Polizeieinsatz bei Schülerdemo gegen Abschiebung

Schüler demonstrieren am Mittwoch in Nürnberg gegen die Abschiebung eines Afghanen. Die Polizei setzte Hunde und Schlagstöcke ein.

(Foto: Michael Matejka/dpa)
  • Der schwere Anschlag in Kabul hat erneut eine Debatte um Abschiebungen nach Afghanistan ausgelöst.
  • Linke, SPD, Grüne und Menschenrechtler fordern einen sofortigen Stopp der Abschiebungen dort hin.
  • Unionspolitiker und die AfD wollen an der bisherigen Praxis festhalten.
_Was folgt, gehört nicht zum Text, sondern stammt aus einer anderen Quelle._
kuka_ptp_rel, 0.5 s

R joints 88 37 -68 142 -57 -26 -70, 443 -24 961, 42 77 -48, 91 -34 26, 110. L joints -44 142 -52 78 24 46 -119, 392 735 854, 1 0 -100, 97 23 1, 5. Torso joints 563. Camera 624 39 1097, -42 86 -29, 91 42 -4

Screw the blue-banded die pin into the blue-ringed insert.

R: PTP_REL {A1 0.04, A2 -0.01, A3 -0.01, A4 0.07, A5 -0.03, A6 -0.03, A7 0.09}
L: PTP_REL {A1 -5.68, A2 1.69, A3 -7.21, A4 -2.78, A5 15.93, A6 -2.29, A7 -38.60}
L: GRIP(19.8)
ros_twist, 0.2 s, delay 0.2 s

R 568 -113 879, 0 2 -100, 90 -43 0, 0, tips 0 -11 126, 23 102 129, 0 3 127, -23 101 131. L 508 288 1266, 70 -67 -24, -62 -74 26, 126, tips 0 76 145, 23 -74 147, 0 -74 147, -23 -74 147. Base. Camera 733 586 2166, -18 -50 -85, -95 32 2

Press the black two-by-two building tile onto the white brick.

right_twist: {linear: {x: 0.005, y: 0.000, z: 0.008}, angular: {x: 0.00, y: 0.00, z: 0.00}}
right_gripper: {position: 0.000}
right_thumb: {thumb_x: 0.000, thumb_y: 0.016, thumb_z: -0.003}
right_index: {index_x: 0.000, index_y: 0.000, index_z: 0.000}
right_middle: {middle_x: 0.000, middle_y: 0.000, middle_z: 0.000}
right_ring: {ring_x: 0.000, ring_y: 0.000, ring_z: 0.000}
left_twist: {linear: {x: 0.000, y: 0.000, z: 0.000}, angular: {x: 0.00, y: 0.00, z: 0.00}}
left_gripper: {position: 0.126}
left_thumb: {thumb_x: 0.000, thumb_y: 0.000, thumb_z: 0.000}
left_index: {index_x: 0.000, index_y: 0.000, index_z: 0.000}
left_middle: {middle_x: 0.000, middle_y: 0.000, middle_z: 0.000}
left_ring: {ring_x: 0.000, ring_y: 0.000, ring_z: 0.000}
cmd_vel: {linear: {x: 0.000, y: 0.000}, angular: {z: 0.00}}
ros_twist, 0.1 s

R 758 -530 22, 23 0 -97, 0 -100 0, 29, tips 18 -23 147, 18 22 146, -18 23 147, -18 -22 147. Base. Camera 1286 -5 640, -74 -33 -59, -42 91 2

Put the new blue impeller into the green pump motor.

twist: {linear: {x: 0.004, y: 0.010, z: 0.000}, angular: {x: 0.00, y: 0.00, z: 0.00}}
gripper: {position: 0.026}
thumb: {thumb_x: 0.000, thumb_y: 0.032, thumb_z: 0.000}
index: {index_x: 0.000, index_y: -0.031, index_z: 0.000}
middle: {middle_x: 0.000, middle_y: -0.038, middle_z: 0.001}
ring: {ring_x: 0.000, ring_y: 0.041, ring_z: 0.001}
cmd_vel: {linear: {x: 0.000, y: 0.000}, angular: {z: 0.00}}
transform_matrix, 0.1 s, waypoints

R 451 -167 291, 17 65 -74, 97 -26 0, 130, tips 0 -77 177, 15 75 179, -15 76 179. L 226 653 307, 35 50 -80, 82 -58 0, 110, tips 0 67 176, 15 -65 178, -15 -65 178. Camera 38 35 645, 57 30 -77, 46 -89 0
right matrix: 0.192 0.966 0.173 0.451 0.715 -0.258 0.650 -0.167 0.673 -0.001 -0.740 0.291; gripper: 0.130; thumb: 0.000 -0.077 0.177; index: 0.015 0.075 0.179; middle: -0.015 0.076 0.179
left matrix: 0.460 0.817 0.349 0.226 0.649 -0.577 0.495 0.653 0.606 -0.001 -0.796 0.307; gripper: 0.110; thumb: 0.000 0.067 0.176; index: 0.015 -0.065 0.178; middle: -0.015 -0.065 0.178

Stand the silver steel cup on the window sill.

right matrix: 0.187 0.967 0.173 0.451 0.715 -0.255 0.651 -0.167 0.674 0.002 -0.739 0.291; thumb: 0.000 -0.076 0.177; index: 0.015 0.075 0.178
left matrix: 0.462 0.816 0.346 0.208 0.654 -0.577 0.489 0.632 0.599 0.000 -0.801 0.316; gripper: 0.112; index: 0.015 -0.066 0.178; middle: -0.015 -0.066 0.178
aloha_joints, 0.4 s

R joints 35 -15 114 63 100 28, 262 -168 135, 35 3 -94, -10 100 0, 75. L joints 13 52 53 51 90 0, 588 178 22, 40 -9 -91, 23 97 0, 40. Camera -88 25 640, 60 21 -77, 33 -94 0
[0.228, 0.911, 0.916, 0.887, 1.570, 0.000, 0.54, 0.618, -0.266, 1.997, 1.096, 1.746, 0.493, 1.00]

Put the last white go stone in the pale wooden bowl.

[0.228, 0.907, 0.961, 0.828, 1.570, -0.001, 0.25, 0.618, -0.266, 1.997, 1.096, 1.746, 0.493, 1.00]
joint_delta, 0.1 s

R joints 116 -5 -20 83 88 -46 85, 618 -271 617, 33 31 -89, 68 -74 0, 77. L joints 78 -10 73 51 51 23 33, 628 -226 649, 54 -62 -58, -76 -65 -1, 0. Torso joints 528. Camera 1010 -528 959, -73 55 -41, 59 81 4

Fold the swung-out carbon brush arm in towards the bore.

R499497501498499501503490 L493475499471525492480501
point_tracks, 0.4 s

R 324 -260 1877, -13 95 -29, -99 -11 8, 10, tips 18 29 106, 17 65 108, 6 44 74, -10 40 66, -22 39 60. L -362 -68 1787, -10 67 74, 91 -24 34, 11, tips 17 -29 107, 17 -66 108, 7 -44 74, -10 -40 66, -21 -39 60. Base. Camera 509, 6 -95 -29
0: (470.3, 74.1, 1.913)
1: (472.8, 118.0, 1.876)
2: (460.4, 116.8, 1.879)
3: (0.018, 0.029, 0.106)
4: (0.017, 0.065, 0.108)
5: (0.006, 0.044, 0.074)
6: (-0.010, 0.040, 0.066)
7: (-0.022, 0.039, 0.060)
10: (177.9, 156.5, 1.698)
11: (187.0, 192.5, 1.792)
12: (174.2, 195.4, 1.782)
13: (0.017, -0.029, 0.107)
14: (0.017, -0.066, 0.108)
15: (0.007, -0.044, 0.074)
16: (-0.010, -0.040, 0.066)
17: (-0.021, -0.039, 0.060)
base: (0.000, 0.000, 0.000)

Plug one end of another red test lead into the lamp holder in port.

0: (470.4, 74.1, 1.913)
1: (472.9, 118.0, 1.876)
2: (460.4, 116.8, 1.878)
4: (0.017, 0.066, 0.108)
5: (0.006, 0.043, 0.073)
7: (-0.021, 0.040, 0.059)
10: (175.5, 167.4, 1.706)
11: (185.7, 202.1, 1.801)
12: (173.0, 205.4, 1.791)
Nach dem verheerenden Bombenanschlag in direkter Nähe der deutschen Botschaft in Kabul hat die Debatte um einen Stopp von Abschiebungen nach Afghanistan wieder an Fahrt gewonnen. Politiker von SPD, Linken und Grünen sowie Menschenrechtsgruppen verlangen, keine Afghanen mehr in ihr Heimatland zurückzuschicken. In Nürnberg kam es am Mittwoch zu Tumulten, als rund 300 Menschen versuchten, die Abschiebung eines 20-jährigen Afghanen zu verhindern. Neun Polizisten wurden verletzt, fünf Menschen vorübergehend festgenommen.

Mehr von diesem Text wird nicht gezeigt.